あんなに美味しそうだったのに、いまや地面を汚すべちゃべちゃした気持ち悪いナニカだ。
あーあ、もったいない。
でも、もう一度買い直そうとは思わなかった。
「もう、いらないな」
気晴らしに、誰かを誘って映画でも観に行こう。
『やさしさなんて』
目に見えないやさしさがある。
誰かが亡くなった後に、別の誰かから聞かされるやさしさも。
やさしさなんて、人に見せびらかすものじゃない。
けれど、相手に伝わらないやさしさは、なんのため?
それを後から聞かされる相手の気持ちは?
そんなことを考えてしまう出来事が、かつてあった。
時と場合によるし、相手との関係性にもよるけれど。
時にそれが相手を傷つけることもある。
悪意じゃないのに。
善意や親愛からなのに。
やさしさ――なんて、せつなく厄介なものだろう。
『風を感じて』
「走っている車から手を出して、手のひらを進行走行に向けてニギニギすると、おっぱいの感触がする」
そんなしょーもないことでクラスの男子が盛り上がっていた時期があったな、中学生くらいの頃に。

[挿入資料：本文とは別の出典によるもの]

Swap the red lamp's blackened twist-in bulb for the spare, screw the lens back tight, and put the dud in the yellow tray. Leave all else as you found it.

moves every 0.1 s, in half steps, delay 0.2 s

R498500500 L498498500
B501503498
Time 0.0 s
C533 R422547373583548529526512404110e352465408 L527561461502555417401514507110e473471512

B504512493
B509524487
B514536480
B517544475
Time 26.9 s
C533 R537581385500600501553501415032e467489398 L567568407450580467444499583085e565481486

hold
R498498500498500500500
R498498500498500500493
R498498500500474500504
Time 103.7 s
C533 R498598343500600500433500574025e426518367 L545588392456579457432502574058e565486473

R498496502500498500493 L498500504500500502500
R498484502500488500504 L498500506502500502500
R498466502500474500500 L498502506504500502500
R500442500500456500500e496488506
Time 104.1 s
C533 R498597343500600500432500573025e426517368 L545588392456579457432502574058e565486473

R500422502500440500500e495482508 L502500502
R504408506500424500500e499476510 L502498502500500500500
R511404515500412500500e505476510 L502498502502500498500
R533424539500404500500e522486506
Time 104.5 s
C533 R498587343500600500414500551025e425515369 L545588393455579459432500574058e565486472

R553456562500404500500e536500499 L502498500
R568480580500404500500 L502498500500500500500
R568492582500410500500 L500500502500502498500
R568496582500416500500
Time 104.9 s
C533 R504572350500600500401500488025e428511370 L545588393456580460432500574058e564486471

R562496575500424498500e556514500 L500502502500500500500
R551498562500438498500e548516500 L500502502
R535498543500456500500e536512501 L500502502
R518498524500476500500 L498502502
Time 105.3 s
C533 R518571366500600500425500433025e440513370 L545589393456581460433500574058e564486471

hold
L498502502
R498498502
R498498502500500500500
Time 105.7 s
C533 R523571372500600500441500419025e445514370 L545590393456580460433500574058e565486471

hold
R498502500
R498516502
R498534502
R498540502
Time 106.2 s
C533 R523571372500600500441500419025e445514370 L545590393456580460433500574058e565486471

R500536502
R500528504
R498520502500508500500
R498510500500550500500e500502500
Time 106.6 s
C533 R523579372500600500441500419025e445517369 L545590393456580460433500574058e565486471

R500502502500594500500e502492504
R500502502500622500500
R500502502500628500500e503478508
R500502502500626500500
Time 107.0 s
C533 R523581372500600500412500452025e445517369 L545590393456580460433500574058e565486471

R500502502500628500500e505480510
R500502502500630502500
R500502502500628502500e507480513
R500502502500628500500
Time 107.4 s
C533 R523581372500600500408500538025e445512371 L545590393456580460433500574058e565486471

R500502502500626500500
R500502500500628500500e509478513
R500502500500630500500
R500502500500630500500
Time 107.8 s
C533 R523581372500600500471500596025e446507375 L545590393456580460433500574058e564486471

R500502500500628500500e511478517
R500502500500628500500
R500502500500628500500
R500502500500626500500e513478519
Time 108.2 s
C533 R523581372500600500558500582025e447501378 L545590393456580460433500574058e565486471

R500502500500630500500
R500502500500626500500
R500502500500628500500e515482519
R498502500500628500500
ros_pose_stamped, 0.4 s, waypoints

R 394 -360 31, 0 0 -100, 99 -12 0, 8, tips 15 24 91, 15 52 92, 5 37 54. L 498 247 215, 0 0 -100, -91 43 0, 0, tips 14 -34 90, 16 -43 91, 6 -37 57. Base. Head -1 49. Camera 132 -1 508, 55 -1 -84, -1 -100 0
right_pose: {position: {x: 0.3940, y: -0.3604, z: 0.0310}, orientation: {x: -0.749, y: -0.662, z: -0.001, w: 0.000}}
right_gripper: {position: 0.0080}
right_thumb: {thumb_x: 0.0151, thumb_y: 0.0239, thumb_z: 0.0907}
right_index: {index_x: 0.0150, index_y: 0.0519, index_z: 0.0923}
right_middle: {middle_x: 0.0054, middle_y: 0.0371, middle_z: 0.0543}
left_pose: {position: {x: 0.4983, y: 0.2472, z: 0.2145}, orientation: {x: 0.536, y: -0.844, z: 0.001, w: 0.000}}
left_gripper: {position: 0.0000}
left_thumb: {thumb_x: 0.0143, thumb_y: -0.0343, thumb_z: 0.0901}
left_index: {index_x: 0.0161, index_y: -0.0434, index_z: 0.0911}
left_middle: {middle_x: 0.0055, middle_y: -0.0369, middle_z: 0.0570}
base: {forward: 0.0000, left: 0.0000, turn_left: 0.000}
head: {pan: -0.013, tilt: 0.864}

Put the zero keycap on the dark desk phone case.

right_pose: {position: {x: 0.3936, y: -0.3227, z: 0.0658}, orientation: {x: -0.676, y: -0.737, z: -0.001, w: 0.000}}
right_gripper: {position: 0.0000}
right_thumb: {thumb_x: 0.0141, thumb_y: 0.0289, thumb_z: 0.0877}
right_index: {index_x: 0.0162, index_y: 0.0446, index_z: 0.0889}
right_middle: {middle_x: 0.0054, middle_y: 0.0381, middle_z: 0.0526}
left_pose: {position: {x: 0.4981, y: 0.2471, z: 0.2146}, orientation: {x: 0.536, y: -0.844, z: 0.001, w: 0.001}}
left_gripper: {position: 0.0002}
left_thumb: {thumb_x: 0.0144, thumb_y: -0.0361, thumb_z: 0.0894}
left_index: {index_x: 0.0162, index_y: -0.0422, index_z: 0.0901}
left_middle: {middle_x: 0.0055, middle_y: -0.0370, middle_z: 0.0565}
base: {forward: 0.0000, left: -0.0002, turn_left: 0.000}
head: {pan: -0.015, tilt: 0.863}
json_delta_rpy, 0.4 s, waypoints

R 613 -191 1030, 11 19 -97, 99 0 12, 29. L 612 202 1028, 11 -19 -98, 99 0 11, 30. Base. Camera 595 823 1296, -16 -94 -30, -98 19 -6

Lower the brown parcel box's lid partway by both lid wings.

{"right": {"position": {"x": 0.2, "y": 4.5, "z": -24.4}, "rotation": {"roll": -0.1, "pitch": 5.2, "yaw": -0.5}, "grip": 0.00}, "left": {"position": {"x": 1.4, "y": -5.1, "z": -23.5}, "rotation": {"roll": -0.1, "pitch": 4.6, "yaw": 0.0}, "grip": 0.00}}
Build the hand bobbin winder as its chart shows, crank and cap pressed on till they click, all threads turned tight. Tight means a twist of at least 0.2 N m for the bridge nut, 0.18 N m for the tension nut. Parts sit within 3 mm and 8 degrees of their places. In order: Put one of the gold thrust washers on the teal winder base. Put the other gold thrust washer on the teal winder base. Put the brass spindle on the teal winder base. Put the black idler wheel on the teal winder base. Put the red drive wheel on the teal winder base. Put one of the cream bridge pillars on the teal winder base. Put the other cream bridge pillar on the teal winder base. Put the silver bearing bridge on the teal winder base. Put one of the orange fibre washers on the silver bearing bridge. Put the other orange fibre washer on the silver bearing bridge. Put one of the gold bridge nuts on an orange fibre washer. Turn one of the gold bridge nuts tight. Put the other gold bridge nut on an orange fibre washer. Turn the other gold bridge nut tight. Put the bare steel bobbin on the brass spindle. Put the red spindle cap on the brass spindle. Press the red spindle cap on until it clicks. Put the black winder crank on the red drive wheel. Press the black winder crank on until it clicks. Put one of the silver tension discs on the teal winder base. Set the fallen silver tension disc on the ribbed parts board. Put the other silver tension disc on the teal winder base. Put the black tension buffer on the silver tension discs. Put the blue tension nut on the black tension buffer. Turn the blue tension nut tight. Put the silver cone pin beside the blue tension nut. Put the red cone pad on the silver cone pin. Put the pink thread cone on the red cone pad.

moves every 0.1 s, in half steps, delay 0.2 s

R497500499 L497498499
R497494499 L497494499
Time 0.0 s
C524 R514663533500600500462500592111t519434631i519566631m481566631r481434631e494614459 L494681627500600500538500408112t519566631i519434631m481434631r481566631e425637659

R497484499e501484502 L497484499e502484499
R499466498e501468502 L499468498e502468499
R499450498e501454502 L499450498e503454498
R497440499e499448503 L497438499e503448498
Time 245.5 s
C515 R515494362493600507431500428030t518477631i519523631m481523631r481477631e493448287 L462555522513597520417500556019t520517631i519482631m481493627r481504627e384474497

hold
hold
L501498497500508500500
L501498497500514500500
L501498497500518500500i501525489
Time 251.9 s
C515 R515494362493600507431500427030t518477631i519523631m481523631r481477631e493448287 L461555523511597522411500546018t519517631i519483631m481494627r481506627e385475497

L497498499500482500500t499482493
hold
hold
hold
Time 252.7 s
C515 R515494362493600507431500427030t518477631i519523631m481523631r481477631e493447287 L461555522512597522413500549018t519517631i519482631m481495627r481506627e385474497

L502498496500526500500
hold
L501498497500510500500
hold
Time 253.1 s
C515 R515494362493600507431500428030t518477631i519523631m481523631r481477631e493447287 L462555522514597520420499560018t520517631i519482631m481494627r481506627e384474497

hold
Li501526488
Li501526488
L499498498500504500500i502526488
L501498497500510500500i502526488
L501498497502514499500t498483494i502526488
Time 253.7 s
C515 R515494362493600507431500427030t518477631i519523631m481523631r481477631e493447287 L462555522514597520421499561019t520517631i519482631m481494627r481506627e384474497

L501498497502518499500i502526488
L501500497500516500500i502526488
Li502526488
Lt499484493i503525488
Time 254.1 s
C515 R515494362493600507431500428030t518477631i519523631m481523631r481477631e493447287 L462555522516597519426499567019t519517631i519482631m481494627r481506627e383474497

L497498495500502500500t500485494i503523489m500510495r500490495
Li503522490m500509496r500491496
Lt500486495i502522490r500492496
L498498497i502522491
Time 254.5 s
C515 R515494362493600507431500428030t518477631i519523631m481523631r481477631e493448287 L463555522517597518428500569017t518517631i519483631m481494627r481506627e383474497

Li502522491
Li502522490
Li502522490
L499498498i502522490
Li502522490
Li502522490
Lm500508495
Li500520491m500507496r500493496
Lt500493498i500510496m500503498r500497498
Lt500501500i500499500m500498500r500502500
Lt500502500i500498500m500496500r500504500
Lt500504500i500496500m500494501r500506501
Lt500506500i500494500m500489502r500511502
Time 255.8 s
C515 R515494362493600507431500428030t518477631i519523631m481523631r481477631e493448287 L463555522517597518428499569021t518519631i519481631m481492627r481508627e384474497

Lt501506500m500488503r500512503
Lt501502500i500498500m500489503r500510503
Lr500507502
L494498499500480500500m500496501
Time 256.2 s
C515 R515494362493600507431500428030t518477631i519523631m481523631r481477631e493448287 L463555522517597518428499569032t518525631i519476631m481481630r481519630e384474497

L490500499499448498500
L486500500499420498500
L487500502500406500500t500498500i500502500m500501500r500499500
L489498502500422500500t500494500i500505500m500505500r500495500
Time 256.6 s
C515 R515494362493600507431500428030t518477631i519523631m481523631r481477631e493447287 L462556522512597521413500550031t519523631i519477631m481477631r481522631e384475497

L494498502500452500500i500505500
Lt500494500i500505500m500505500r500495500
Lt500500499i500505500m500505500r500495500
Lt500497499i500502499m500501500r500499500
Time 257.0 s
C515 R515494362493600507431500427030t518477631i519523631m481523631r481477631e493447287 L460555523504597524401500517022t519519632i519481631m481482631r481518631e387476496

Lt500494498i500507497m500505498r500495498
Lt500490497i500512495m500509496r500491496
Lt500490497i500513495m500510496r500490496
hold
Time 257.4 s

あれはいったいいつ、どこで、誰から始まった話だったのだろう。
結構、全国区で聞く話だと思うんだけど。
同じ風を感じるなら、
《秋来ぬと 目にはさやかに見えねども 風の音にぞ 驚かれぬる》
みたいな、そういう四季の移ろいを感じたい。涼しい風が吹いてほしい。もう立秋も過ぎたことだし。ね?
『心の羅針盤』
自分の方向性を決める確固たる軸を持っている人を、羨ましく思う。
私はどうにも揉め事や荒事が苦手で、それを避けるために自分を曲げたり抑えたりしてしまうのだ。
そしていつまでもくよくよする。
昔から、何度も人に言われた。
「そんなんじゃ、この世の中生きていけないよ」と。
そうだろうなと思う一方で、こうも思うのだ。
強い人だけが生き残れる世界とは、どんなところだろう。
それは、どこに向かっているのだろう。
『泡になりたい』
暑くて溶けそう。
そのまま泡になっちゃったりして。
なるなら、炭酸の泡がいいな。
シュワシュワしてて、なんだか気持ちよさそう。
クリームソーダとか、ジンジャエールとか。
そうそう、ビールの泡もいいね。
屋外でも室内でも、みんなに「乾杯!」って楽しそうに飲んでもらえる。
昔、絵本で見た蟹の口から出る泡も可愛い。
ブクブク、ブクブク。
シャボンの泡も爽やかだ。
フワフワホワホワ。たまに空に飛んでいける。
他にもいろいろあるよね、泡。
意外と奥が深いな、泡。
『タイミング』
ここ数日、どうにもタイミングが合わなくて、文章を投稿しそびれてしまった。
――と、いう話を書こうと思ったところで、防災無線が鳴った。
《津波警報が発令されています。
ただちに沿岸や河川から離れ、高台へ避難しましょう》
電車待ちをしているところだった。
その電車も運転見合わせになり、バスを乗り継いで帰ることにした。
暑い中、家に辿り着いたところで、また防災無線が鳴った。
先に開設されていた避難所の他に、追加で避難所として開放された場所の案内だった。
うちは海から少し離れているとはいえ、完全に安全かと言われると断言できない。
100パーセントの安全などないのだ。
悩んでいると、外でご近所さんがアワアワしていた。
毎朝挨拶を交わす一人暮らしのおばあちゃんだ。
このタイミングでおばあちゃんに会うとは、きっと避難所へ連れて行けという何かの啓示だろうと、一番近くの公民館へ連れて行った。
そこで数時間過ごし、さっき帰宅した。
時計を見たら、ギリギリこの文章を投稿できる時間だ。
これもまたタイミング。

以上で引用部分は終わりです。